The platform of ‘lesser evilism’, on which the so-called alternative to Modi and the BJP has been cobbled together, is built on the quicksand of caste, regional and numerous parochial identities. Ironically, in contrast to it, Modi’s virulent Hindu majoritarian nationalism can appear immensely attractive.
It is easy to paint Congress and other capitalist opposition forces, who are rabidly casteist, misogynist, sexist and anti-working class, simply as anti-religious or secular in comparison to the RSS-BJP, which is openly communal and has never hesitated to use fascistic methods to terrorise the people.

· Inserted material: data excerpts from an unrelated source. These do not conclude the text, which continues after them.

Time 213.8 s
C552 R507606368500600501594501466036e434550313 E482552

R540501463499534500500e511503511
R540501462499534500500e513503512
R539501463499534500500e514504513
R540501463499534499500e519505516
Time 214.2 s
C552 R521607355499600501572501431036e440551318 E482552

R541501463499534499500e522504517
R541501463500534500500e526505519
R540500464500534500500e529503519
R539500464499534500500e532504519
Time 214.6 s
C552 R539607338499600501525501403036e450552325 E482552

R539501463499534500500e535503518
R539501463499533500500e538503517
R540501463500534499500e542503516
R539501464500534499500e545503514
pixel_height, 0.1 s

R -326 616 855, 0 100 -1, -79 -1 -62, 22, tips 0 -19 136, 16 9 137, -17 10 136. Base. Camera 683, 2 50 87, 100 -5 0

What is worse is the fact that the traditional left, comprised of the Communist Parties, who rhetorically claim to be guardians of the working class and the poor peasants, are failing in their duty to provide an independent class alternative instead of cosying up to Congress and other discredited bourgeois parties, giving certificates of secularism to them
The very crude narrative of ‘BJP versus the Congress Party’ or ‘fascism versus secularism’ is a scarecrow used to dampen the combative spirit of India’s working class and peasantry who have taken on Modi’s communal regime – through massive general strikes and walking protests of peasants and the landless.
The most recent general strike was just months ago, with a record participation of 220 million workers. Both workers and peasants have also been involved in ‘long marches’ to parliament on specific issues.
Anger can erupt
What the BJP fears most is the eruption of anger at the deep class divisions in society. It desires a Hindu block without class divisions where it can hide its real nature – its own class interests, those of capitalism.
Though it would be the worst outcome from a socialist and class point of view, it is most likely that Modi’s BJP will return to government, albeit with a reduced majority, for want of a credible alternative.
We continue to campaign on the basis of a program of slogans and demands for the current situation in which the traditional parties continue to abdicate their historical responsibility to lead the working class to fight for an independent socialist alternative to capitalism and against the communal politics of India’s ruling classes.
- Say ‘no’ to the BJP!
- Reject the Indian National Congress too
- Fight communalism, casteism and the right-wing RSS and BJP for social justice!
- Build the struggle with united working-class action for jobs, wages and homes for all
- Build the left and an independent socialist alternative
- For a mass party of the working class and all other oppressed groups!